A small improvement point from inspection. ISI recommended that leaders enable pupils to better understand how to make a positive contribution to life within the local community. For some families, strong outward-facing service opportunities are non-negotiable, so it is worth asking what has developed since.
This is a high-energy, high-structure prep with genuine breadth, anchored by an exceptional estate setting and a boarding culture designed to be integrated rather than optional. Best suited to families who want a full week of opportunity, are comfortable with Saturday schooling for older pupils, and like the idea of a clear pathway to Repton at 13. For those children, the combination of organised pastoral systems, strong co-curricular depth, and practical learning projects can be a compelling fit.
Families interested in this option should use the Saved Schools feature to keep a clean shortlist, then pressure-test fit by asking detailed questions about workload, boarding routines, and what progress evidence looks like by year group.
The most recent independent inspection in March 2024 found that all the required standards were met, including safeguarding. The school also sets out clear routines for learning, wellbeing, and an extended day that supports co-curricular participation.

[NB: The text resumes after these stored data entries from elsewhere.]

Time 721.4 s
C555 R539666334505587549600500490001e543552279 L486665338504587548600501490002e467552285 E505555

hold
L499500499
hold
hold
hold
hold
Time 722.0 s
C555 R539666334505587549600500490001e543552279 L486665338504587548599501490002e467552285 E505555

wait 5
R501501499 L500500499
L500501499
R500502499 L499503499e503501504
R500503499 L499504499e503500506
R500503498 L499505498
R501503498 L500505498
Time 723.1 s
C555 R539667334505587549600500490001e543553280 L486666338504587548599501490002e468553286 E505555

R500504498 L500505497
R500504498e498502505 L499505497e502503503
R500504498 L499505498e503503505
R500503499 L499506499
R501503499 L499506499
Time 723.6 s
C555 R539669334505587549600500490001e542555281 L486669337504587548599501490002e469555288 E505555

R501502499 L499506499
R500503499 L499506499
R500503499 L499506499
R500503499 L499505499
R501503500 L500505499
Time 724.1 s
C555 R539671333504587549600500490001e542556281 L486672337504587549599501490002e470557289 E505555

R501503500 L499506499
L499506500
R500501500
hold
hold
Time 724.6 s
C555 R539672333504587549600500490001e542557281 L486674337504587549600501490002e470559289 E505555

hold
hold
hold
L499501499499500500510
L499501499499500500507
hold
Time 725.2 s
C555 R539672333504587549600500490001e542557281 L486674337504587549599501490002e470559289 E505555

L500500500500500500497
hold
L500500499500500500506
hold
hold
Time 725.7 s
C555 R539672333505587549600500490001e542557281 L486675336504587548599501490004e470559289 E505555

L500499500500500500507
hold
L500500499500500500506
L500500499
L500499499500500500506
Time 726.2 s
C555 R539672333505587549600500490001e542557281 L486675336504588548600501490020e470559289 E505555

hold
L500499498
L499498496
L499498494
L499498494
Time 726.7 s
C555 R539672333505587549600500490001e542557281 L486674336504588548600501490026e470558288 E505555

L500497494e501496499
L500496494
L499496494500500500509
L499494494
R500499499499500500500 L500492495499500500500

Fees are published for 2025 to 2026 by year group and by day or boarding status. Day fees rise through the school, and boarding fees are listed separately for Prep years. Families should also factor in registration, deposit, and optional extras such as individual tuition.
Yes. Boarding is part of the school’s core model, with pupils able to access boarding alongside an extended clubs and activities programme and structured support after lessons. The school also describes Repton Plus as a route into weekend routines for younger pupils.
The school advertises an open day on Saturday 7 March 2026. Open days are the best way to understand how the timetable, boarding options, and pastoral systems work in practice.
The school describes applications as open all year round. Nursery entry is described as open without selection criteria, while Prep entry includes an informal assessment in Maths and English plus a recent report, with a more rigorous process for Year 7 entry.